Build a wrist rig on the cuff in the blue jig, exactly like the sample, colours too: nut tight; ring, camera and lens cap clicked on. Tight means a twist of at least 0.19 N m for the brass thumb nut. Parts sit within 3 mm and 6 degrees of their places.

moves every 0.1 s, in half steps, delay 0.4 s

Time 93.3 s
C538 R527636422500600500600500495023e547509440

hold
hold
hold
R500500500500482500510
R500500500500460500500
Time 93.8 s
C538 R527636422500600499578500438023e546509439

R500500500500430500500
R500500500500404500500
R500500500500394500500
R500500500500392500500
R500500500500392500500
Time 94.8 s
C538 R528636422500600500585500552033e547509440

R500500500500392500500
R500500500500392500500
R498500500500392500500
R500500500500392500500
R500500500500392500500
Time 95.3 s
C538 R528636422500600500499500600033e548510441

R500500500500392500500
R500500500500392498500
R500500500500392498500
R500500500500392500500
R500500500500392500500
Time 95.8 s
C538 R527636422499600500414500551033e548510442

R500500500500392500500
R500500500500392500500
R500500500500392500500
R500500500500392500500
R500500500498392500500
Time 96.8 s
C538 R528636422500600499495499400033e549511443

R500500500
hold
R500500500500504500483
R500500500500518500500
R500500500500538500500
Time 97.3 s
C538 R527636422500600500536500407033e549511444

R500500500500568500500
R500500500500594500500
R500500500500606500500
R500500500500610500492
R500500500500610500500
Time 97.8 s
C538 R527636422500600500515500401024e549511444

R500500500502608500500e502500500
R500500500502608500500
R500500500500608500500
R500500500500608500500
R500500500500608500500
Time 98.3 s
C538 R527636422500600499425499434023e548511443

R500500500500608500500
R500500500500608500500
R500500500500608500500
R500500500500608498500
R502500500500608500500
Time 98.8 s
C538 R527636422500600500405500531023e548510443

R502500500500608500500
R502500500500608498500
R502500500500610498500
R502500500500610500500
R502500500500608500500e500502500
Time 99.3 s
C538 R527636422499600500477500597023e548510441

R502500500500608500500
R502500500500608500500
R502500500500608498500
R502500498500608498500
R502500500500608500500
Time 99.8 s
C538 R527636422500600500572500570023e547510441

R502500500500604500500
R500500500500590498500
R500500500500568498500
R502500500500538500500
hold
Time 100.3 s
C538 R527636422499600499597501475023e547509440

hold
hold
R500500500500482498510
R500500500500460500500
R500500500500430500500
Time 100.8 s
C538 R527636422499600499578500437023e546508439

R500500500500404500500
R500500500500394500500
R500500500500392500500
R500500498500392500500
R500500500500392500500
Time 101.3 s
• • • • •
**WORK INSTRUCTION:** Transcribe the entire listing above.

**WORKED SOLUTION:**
Build a wrist rig on the cuff in the blue jig, exactly like the sample, colours too: nut tight; ring, camera and lens cap clicked on. Tight means a twist of at least 0.19 N m for the brass thumb nut. Parts sit within 3 mm and 6 degrees of their places.

moves every 0.1 s, in half steps, delay 0.4 s

Time 93.3 s
C538 R527636422500600500600500495023e547509440

hold
hold
hold
R500500500500482500510
R500500500500460500500
Time 93.8 s
C538 R527636422500600499578500438023e546509439

R500500500500430500500
R500500500500404500500
R500500500500394500500
R500500500500392500500
R500500500500392500500
Time 94.8 s
C538 R528636422500600500585500552033e547509440

R500500500500392500500
R500500500500392500500
R498500500500392500500
R500500500500392500500
R500500500500392500500
Time 95.3 s
C538 R528636422500600500499500600033e548510441

R500500500500392500500
R500500500500392498500
R500500500500392498500
R500500500500392500500
R500500500500392500500
Time 95.8 s
C538 R527636422499600500414500551033e548510442

R500500500500392500500
R500500500500392500500
R500500500500392500500
R500500500500392500500
R500500500498392500500
Time 96.8 s
C538 R528636422500600499495499400033e549511443

R500500500
hold
R500500500500504500483
R500500500500518500500
R500500500500538500500
Time 97.3 s
C538 R527636422500600500536500407033e549511444

R500500500500568500500
R500500500500594500500
R500500500500606500500
R500500500500610500492
R500500500500610500500
Time 97.8 s
C538 R527636422500600500515500401024e549511444

R500500500502608500500e502500500
R500500500502608500500
R500500500500608500500
R500500500500608500500
R500500500500608500500
Time 98.3 s
C538 R527636422500600499425499434023e548511443

R500500500500608500500
R500500500500608500500
R500500500500608500500
R500500500500608498500
R502500500500608500500
Time 98.8 s
C538 R527636422500600500405500531023e548510443

R502500500500608500500
R502500500500608498500
R502500500500610498500
R502500500500610500500
R502500500500608500500e500502500
Time 99.3 s
C538 R527636422499600500477500597023e548510441

R502500500500608500500
R502500500500608500500
R502500500500608498500
R502500498500608498500
R502500500500608500500
Time 99.8 s
C538 R527636422500600500572500570023e547510441

R502500500500604500500
R500500500500590498500
R500500500500568498500
R502500500500538500500
hold
Time 100.3 s
C538 R527636422499600499597501475023e547509440

hold
hold
R500500500500482498510
R500500500500460500500
R500500500500430500500
Time 100.8 s
C538 R527636422499600499578500437023e546508439

R500500500500404500500
R500500500500394500500
R500500500500392500500
R500500498500392500500
R500500500500392500500
Time 101.3 s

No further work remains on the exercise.